Lukas Eigentler

Assistant Professor
Warwick Mathematics Institute

Office: MSB 5.12

Email: Lukas.Eigentler@warwick.ac.uk
Webpage: https://lukaseigentler.github.io

Research interests:

dryland vegetation patterns
bacterial biofilms
evolution of individual variability
competition and coexistence

Selected publications:

L. Eigentler, J.A. Sherratt: Long-range seed dispersal stabilises almost stationary patterns in a model for dryland vegetation. J. Math. Biol. 86:15 (2023), DOI: 10.1007/s00285-022-01852-x
L. Eigentler, F.A. Davidson, N.R. Stanley-Wall: Mechanisms driving spatial distribution of residents in colony biofilms: an interdisciplinary perspective. Open Biol. 12:220194 (2022), DOI: 10.1098/rsob.220194
L. Eigentler: Species coexistence in resource-limited patterned ecosystems is facilitated by the interplay of spatial self-organisation and intraspecific competition. Oikos, 130.4 (2021), 609--623. DOI: 10.1111/oik.07880.

Selected research:

Alternating stripes of vegetated areas and bare soil

Dryland vegetation patterns

Vegetation patterns are a ubiquitous feature of dryland ecosystems, occurring on all continents except Antarctica. Such mosaics of alternating patches of biomass and bare soil develop as a consequence of a self-organisation principle induced by a positive feedback between local vegetation growth and water redistribution towards areas of high biomass. Patterns occur in many different forms but on sloped terrain, patterns occur as regular stripes.

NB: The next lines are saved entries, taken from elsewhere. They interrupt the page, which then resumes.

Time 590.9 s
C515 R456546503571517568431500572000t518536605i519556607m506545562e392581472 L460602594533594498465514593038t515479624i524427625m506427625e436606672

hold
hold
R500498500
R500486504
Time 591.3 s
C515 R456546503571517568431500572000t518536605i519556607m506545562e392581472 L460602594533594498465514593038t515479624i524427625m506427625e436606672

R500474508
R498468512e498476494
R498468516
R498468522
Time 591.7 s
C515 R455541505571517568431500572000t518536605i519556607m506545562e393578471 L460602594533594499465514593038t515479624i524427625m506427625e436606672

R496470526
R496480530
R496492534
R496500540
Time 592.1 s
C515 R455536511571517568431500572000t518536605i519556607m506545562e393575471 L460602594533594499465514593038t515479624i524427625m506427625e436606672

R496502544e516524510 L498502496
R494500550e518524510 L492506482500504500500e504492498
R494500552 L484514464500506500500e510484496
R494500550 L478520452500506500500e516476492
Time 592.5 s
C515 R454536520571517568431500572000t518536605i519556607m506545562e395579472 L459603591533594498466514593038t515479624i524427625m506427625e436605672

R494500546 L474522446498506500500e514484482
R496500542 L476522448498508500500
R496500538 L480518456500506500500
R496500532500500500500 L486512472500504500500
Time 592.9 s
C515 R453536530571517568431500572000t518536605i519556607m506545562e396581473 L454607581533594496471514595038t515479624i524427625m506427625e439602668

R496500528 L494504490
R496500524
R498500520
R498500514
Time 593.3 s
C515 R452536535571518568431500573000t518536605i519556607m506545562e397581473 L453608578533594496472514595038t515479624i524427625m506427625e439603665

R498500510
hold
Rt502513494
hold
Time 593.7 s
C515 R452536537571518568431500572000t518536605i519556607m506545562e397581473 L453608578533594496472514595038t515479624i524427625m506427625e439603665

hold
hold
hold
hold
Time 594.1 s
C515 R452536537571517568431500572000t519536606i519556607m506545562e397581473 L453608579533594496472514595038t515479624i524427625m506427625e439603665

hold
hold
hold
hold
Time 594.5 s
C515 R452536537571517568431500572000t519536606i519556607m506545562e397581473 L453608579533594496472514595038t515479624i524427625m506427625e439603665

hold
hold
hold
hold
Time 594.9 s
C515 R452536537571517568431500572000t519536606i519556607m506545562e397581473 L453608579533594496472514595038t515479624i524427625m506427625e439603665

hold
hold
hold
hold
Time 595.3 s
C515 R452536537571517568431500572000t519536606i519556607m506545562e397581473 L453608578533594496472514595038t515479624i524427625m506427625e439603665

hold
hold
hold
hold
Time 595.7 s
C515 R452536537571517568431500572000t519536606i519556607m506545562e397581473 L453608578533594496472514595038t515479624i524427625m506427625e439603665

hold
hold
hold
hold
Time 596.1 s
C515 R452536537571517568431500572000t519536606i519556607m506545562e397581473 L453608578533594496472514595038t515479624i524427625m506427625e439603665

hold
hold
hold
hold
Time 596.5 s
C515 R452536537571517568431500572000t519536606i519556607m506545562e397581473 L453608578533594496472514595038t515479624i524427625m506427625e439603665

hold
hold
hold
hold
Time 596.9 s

A detailed understanding of the dynamics of vegetation patterns is of considerable socio-economic importance as they hold valuable information on the health of ecosystems. In particular, changes to a pattern's properties may act as an early warning signal of desertification, a major threat to economies of countries in arid regions. Data acquisition for vegetation patterns is notoriously difficult due to the spatial and temporal scales associated with the ecosystem dynamics. In particular, their recreation in laboratory settings is infeasible. Thus, a powerful tool to overcome these challenges is the use of mathematical models. The theoretical study of dryland ecosystems, in particular continuum approaches utilising PDEs, has thrived over the last two decades.

In our research, we use reaction-advection-diffusion systems based on the Klausmeier model to describe vegetation patterns as periodic travelling waves. We determine conditions for pattern onset, pattern existence and pattern stability to investigate the impact of processes such as nonlocal seed dispersal or temporal rainfall variability on vegetation patterns. Moreover, we use the modelling framework to reveal mechanisms that enable species coexistence despite the competition for a sole limiting resource (water).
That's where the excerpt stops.